Trend/price action: ROST at 187.1 is trading below the key pivot (189.294), with first support nearby at 185.386 (S1) and deeper support at 182.972 (S2). Near-term resistance is 193.202 (R1) then 195.616 (R2). Momentum: MACD histogram is negative (-1.082) and still below zero (bearish), though “negatively contracting” suggests downside momentum may be easing. RSI(6) at ~41.6 is neutral-to-slightly weak (not oversold), implying there’s room to fall before a classic oversold bounce is forced. Moving averages: Converging MAs indicate consolidation/indecision rather than a clean uptrend continuation. Probabilistic pattern read: Similar-candlestick analysis implies mild bullish drift (60% chance of +1.69% next day; +3.09% next week; +6.22% next month), but this is not strong enough to override the current bearish momentum read.
Intellectia Proprietary Trading Signals

Macro/consumer tailwinds: News flow highlights that wealthier shoppers may benefit from President Trump’s new tax bill (larger refunds), which can support discretionary/off-price demand.
Analyst support: Multiple firms are constructive into 2026 with raised price targets and several Buy/Overweight ratings; JPMorgan even added ROST to its Analyst Focus List.
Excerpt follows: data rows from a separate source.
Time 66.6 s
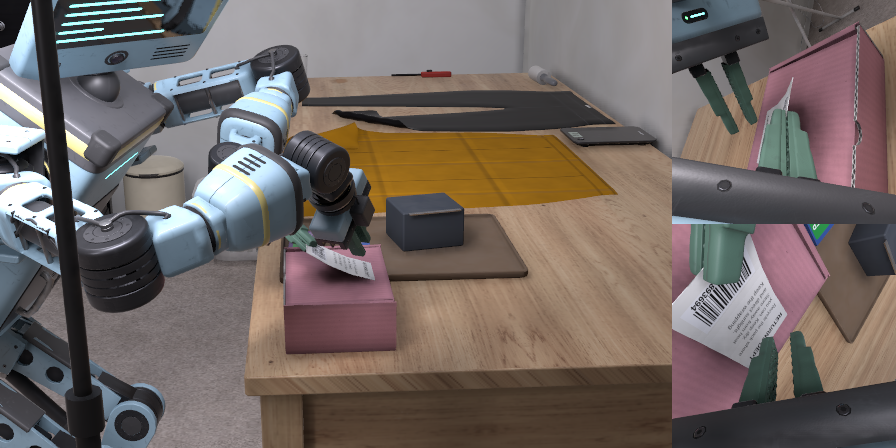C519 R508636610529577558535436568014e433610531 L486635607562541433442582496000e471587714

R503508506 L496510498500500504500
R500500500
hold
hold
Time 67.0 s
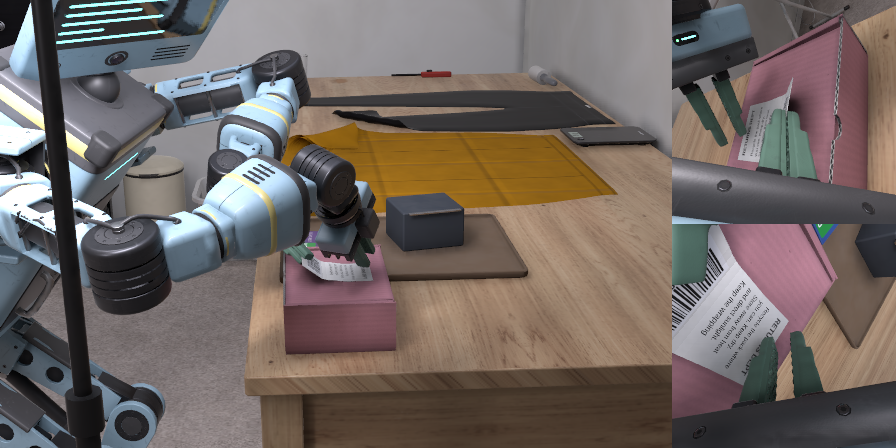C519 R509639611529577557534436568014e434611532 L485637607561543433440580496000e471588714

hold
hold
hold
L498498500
Fundamentals (recent quarter): Solid top-line growth and EPS growth keep the longer-term bull case intact.
or 183 (S
before a clean push higher.
Latest reported quarter: 2026/Q3. Growth: Revenue rose to 5.6009B (+10.44% YoY). Net income increased to 511.9M (+4.73% YoY). EPS increased to 1.58 (+6.76% YoY). Quality/mix: Growth is positive, but profitability expansion lagged sales because gross margin declined to 28% (-1.20% YoY). Net: good growth profile with some margin compression to monitor.
Recent trend: Clear upward bias in targets and generally supportive ratings. JPMorgan raised PT to 215 (Overweight) and added ROST to its Focus List; Deutsche resumed at Buy with 221; Barclays raised to 205 (Overweight); Wells Fargo and Baird raised to 200 (Overweight/Outperform); TD Cowen raised to 203 (Buy); Guggenheim initiated Buy at 199. More cautious voices (UBS Neutral at 181; Bernstein Market Perform at 170) still exist but are in the minority. Wall Street pros: Off-price model durability, inventory discipline, and potential macro tailwinds (tax refunds, lower rates/gas, easier compares) supporting comps and earnings momentum. Wall Street cons: Demand uncertainty and the need for stock selection in retail; margin pressure (gross margin down YoY) could limit multiple expansion. Influential trading check: No notable hedge fund/insider trend signals provided (both neutral), and no congress trading data in the last 90 days.